Fahrenheit -華氏-
■Surprising incident(異変)
出た!!
俺は若干引き腰。
「い、いや。焼酎ぐらい自分で作る」
「遠慮しないでくださいよぉ」と俺の冷たい態度にもめげずに、「すみませ~ん!」とよく透る軽やかな声で店員を呼んだ。

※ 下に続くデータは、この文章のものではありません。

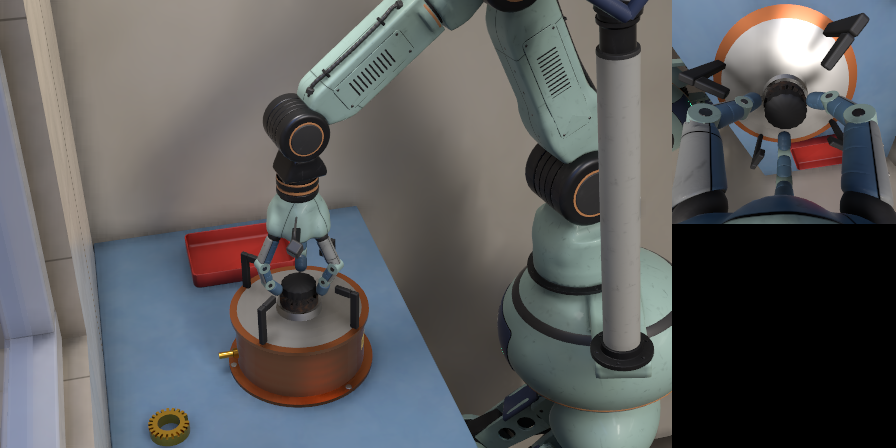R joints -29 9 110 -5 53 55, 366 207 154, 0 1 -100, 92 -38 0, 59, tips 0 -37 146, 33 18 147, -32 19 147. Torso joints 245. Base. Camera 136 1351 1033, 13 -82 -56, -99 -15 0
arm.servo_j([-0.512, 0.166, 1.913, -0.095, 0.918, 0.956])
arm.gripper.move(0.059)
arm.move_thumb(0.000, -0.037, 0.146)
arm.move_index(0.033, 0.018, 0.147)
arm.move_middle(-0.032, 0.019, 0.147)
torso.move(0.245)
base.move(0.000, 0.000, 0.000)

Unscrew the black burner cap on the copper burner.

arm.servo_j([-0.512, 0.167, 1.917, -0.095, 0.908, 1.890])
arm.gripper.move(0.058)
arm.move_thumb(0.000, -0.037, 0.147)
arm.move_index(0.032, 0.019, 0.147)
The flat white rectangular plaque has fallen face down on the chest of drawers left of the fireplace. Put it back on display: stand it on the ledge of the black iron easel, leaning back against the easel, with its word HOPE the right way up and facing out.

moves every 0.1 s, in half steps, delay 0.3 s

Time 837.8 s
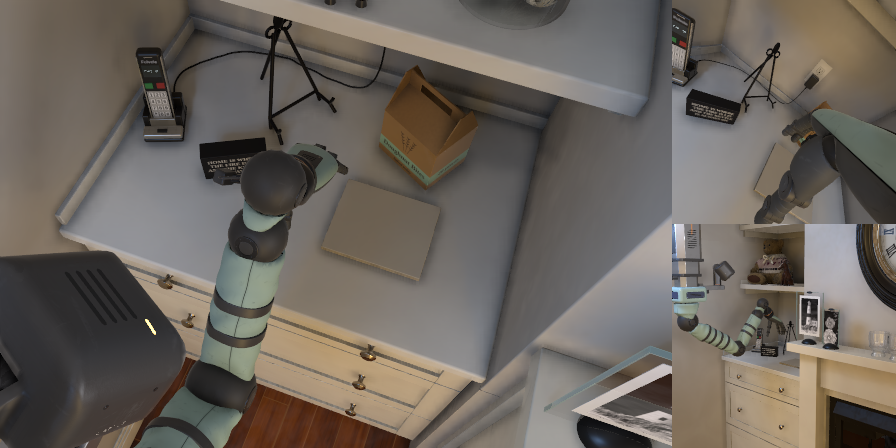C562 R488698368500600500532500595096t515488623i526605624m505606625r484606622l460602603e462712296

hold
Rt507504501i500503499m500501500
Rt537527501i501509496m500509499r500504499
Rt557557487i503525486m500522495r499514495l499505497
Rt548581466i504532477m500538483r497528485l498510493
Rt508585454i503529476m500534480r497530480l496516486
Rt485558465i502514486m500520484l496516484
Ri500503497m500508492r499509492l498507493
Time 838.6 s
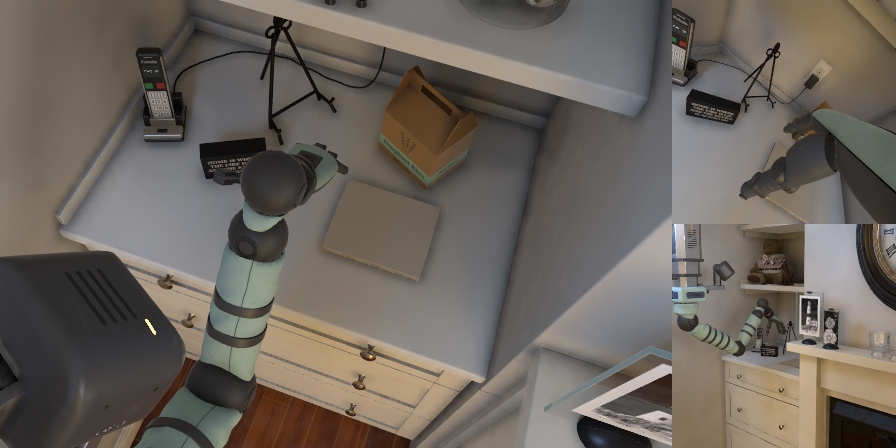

氷の入ったボウルがすぐに運ばれて、緑川がいそいそと焼酎を作り出す。
グラスに氷を入れたところで、女の子の一人が緑川を呼び止めた。
「あ、緑川さん。いいよ~あたしらが作るし」
「いいですよぉ。先輩方はお喋りしていてください♪」
にっこり笑ったものの、“お喋り”のところが妙に強く発音され、それが棘を含んでいることがありありと分かった。
女の子たちがムッと顔をしかめる。
「緑川さん、部長の好み知ってるの?」
いやいや、君たちだって知らないでしょ?
女の子たちの反撃にもひるまず緑川はにっこり続けた。
「これから知っていくつもりですぅ♪」
つ…強い……
バチバチっ!緑川と女の子たちの間で火花が散った。
こ、怖い……
緑川と女の子たちが睨みあっているとき、俺はこそっと席を立ち上がった。
この際焼酎はどうだっていい。逃げるのが先決だ!
女の子たちの群から、這い出るようにすると目の前に瑠華が居た。